Counts occurrences of distinct values of given attribute in snapshots.

Returns dictionary mapping value -> count.

Works for all plain and observation data types except dict and json.

Source code in dp3/database/snapshots.py
def get_distinct_val_count(self, attr: str) -> dict[Any, int]:
    """Counts occurrences of distinct values of given attribute in snapshots.

    Returns dictionary mapping value -> count.

    Works for all plain and observation data types except `dict` and `json`.
    """
    # Get attribute specification
    try:
        attr_spec = self.attr_specs[attr]
    except KeyError as e:
        raise SnapshotCollectionError(f"Attribute '{attr}' does not exist") from e

    if attr_spec.t not in AttrType.PLAIN | AttrType.OBSERVATIONS:
        raise SnapshotCollectionError(f"Attribute '{attr}' isn't plain or observations")

    # Attribute data type must be primitive, array<T> or set<T>
    if any(needle in attr_spec.data_type.root for needle in ("dict", "json")):
        raise SnapshotCollectionError(
            f"Data type '{attr_spec.data_type}' of attribute '{attr}' is not processable"
        )

    # Build aggregation query
    attr_path = "$last." + attr
    unwinding = []

    # Unwind array-like and multi value attributes
    # If attribute is multi value array, unwind twice
    if "array" in attr_spec.data_type.root or "set" in attr_spec.data_type.root:
        unwinding.append({"$unwind": attr_path})
    if attr_spec.t == AttrType.OBSERVATIONS and attr_spec.multi_value:
        unwinding.append({"$unwind": attr_path})

    # Group
    agg_query_group_id = attr_path
    if "link" in attr_spec.data_type.root:
        agg_query_group_id += ".eid"

    agg_query = [
        {"$match": {"latest": True}},
        *unwinding,
        {"$group": {"_id": agg_query_group_id, "count": {"$sum": 1}}},
        {"$sort": {"_id": 1, "count": -1}},
    ]
    # Run aggregation
    distinct_counts_cur = self._col().aggregate(agg_query)

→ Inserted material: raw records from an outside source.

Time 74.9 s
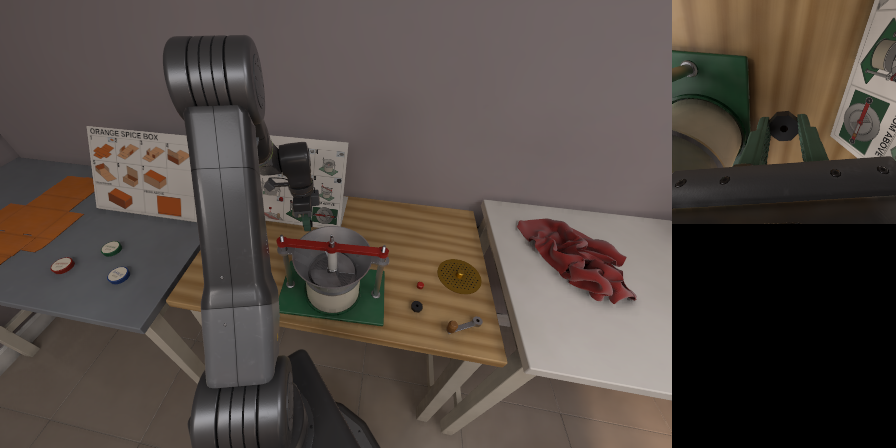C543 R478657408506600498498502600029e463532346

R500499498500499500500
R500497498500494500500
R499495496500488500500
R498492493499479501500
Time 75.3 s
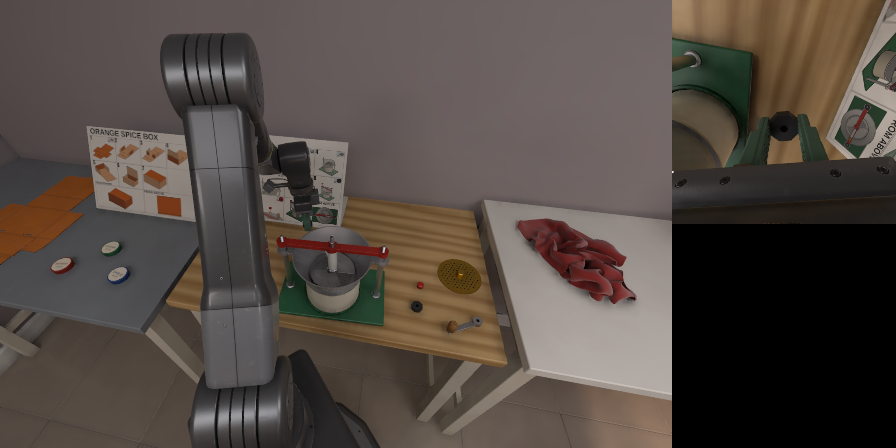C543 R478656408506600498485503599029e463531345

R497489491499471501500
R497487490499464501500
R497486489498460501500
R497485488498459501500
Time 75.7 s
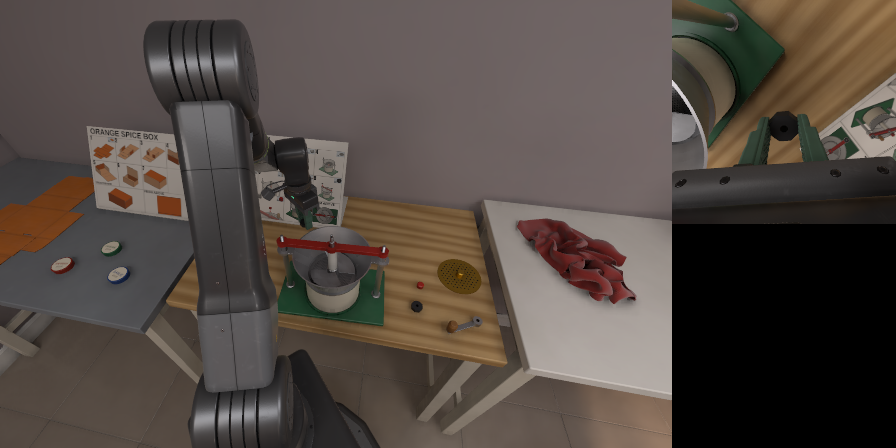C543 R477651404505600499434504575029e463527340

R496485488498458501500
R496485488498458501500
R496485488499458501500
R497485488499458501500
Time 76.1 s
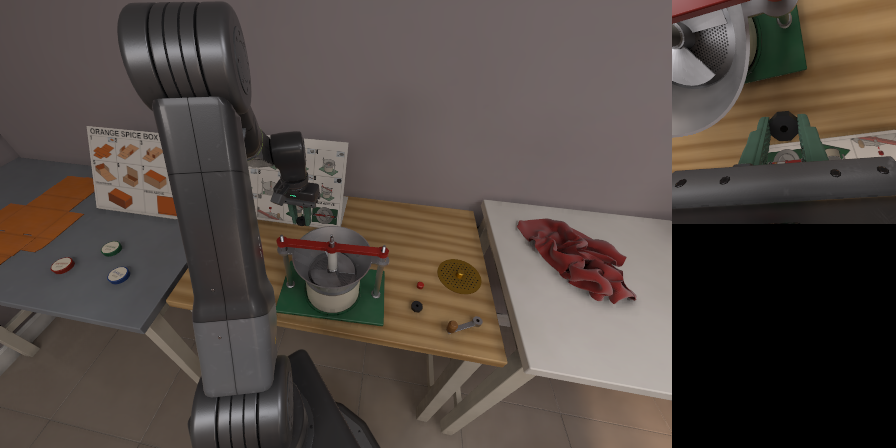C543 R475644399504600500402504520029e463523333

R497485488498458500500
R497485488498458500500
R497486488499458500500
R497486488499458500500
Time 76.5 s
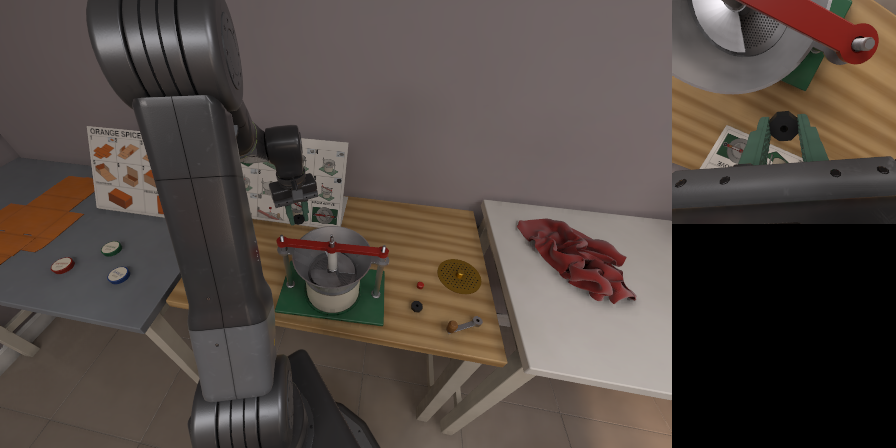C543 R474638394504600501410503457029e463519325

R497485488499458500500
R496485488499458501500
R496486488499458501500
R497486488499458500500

    distinct_counts = {x["_id"]: x["count"] for x in distinct_counts_cur}

    if None in distinct_counts:
        del distinct_counts[None]

    return distinct_counts

save_one

save_one(snapshot: dict, ctime: datetime)

Saves snapshot to specified entity of current master document.

Will move snapshot to oversized snapshots if the maintained bucket is too large.

Source code in dp3/database/snapshots.py
def save_one(self, snapshot: dict, ctime: datetime):
    """Saves snapshot to specified entity of current master document.

    Will move snapshot to oversized snapshots if the maintained bucket is too large.
    """
    if "eid" not in snapshot:
        self.log.error("Snapshot is missing 'eid' field: %s", snapshot)
        return
    eid = snapshot["eid"]
    snapshot["_time_created"] = ctime

    snapshot_col = self._col()
    os_col = self._os_col()

    # Find out if the snapshot is oversized
    normal, oversized = self._get_state({eid})
    if normal:
        try:
            res = snapshot_col.update_one(
                self._filter_from_eid(eid) | {"count": {"$lt": self._snapshot_bucket_size}},
                {
                    "$set": {"last": snapshot},
                    "$push": {"history": {"$each": [snapshot], "$position": 0}},
                    "$inc": {"count": 1},
                    "$setOnInsert": {
                        "_id": self._bucket_id(eid, ctime),
                        "_time_created": ctime,
                        "oversized": False,
                        "latest": True,
                    },
                },
                upsert=True,
            )

            if res.upserted_id is not None:
                snapshot_col.update_many(
                    self._filter_from_eid(eid)
                    | {"latest": True, "count": self._snapshot_bucket_size},
                    {"$unset": {"latest": 1}},
                )
        except (WriteError, OperationFailure, DocumentTooLarge) as e:
            if e.code != BSON_OBJECT_TOO_LARGE:
                raise e
            # The snapshot is too large, move it to oversized snapshots
            self.log.info(f"Snapshot of {eid} is too large: {e}, marking as oversized.")
            self._migrate_to_oversized(eid, snapshot)
            self._cache_snapshot_state(set(), normal)
        except Exception as e:
            raise SnapshotCollectionError(
                f"Insert of snapshot {eid} failed: {e}, {snapshot}"
            ) from e
        return
    elif oversized:
        # Snapshot is already marked as oversized
        snapshot_col.update_one(self._filter_from_eid(eid), {"$set": {"last": snapshot}})
        os_col.insert_one(snapshot)
        return

save_many

save_many(snapshots: list[dict], ctime: datetime)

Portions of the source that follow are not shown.